The Fed, in a filing that urged the appeals court to defer to its judgment about which costs to consider in setting the cap, said Congress gave it “broad discretion” to act “as an arbiter in determining reasonable and proportional fees.”
The central bank properly included costs that Congress hadn’t addressed at all, such as equipment, hardware, software and associated labor involved in transaction processing, according to the filing.
Leon, by contrast, regarded the Fed’s task as “mechanically sifting” expenses into approved and prohibited charges without taking into account the need for “reasonableness and proportionality in incurred transactional costs,” Fed lawyers wrote.
NACS, formerly known as the National Association of Convenience Stores, and other merchant groups said in a filing that a preliminary version of the rule contemplated a swipe fee of no more than 12 cents.
“After significant pushback from banks during the comment period, the board reversed course and adopted a final rule greatly expanding allowable costs,” the retailers said.
“The board determined that it was not required even to identify, let alone distinguish between, costs that the statute required it to include and those that the statute required it to exclude,” they argued.
The Fed also erred by allowing a debit card to be limited to one network for signature transactions and another for PIN transactions, the merchant groups said. The law required that at least two competing networks be available for both types of authorization for each transaction, they said, citing Leon’s opinion.
The Fed responded that the law “nowhere provides that multiple routing options must be guaranteed in every instance,” including where the merchant itself has decided on the possible authentication methods.
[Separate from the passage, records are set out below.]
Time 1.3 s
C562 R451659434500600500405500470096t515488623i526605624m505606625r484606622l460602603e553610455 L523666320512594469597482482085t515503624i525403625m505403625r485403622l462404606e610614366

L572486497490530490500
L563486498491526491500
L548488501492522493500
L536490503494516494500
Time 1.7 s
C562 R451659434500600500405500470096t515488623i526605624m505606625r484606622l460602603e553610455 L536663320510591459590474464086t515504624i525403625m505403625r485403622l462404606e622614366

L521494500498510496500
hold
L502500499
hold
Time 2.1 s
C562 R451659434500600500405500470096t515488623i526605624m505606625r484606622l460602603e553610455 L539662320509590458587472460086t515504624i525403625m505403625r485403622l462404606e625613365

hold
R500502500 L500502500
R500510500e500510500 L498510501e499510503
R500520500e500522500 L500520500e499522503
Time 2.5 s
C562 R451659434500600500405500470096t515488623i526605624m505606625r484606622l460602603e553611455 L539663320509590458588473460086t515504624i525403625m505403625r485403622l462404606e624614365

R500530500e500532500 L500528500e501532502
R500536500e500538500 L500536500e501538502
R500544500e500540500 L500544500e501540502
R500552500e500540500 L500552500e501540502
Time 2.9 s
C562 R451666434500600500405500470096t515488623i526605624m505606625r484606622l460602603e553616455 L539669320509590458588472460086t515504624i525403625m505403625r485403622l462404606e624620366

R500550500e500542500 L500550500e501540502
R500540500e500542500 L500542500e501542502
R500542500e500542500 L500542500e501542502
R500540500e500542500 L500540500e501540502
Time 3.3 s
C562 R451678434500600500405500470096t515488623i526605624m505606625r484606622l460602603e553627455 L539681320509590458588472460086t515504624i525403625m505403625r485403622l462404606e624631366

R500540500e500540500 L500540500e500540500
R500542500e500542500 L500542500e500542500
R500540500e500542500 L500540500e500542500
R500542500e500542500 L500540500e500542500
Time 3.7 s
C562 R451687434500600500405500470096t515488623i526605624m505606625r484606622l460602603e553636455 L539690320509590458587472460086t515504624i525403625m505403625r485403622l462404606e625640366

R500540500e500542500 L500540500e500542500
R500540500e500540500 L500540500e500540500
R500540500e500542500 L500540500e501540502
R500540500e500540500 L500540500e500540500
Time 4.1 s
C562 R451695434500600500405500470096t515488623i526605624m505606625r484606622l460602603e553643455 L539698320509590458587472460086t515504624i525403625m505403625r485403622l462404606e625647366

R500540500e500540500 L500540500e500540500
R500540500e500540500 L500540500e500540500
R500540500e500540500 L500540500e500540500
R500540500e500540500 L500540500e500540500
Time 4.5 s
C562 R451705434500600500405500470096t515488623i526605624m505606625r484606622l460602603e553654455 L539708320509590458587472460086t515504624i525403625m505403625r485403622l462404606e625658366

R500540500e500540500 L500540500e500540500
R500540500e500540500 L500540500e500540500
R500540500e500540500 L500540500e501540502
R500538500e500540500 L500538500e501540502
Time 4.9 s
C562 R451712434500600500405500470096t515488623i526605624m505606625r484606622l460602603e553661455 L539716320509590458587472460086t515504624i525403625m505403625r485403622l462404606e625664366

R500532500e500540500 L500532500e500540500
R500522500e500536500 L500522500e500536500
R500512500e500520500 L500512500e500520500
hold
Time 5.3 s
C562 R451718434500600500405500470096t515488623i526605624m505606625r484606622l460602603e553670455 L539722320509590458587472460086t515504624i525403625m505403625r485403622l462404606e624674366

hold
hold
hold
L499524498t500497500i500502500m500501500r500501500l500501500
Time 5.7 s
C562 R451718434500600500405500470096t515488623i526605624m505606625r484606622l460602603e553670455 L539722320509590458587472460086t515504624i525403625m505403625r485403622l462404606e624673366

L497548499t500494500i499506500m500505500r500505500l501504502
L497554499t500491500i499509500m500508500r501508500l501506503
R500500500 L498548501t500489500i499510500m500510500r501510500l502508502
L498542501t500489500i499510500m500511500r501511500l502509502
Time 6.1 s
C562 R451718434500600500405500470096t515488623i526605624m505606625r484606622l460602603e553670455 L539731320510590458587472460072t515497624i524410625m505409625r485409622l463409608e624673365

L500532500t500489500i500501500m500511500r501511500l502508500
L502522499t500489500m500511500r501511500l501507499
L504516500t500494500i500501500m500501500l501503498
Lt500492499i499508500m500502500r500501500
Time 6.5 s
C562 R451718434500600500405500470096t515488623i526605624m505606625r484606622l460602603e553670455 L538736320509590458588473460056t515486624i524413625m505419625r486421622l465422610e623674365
The American Bankers Association and other bank and credit union trade groups said in a court filing that while the Fed’s final regulation represented an improvement over the initial 12-cent proposal, the regulator unreasonably and improperly set interchange fees that covered only a portion of the card issuers’ transaction costs.
Dodd-Frank, the regulatory overhaul enacted in July 2010, required the Fed to ensure that fees charged for debit-card purchases were “reasonable and proportional” to the cost of processing transactions.
Legislation for the swipe fee cap was written after merchants successfully lobbied for a measure pushed by Senator Dick Durbin, a Democrat from Illinois, to curb the power of banks and payment networks to impose fees. It remains in place pending the outcome of the central bank’s appeal.
In a separate case in federal court in Brooklyn, Visa and MasterCard reached a $5.7 billion settlement with merchants who sued over claims that credit-card swipe fees are improperly fixed. The National Retail Federation and dozens of merchants including Wal-Mart and Target have appealed the approval of the deal by a federal judge in Brooklyn.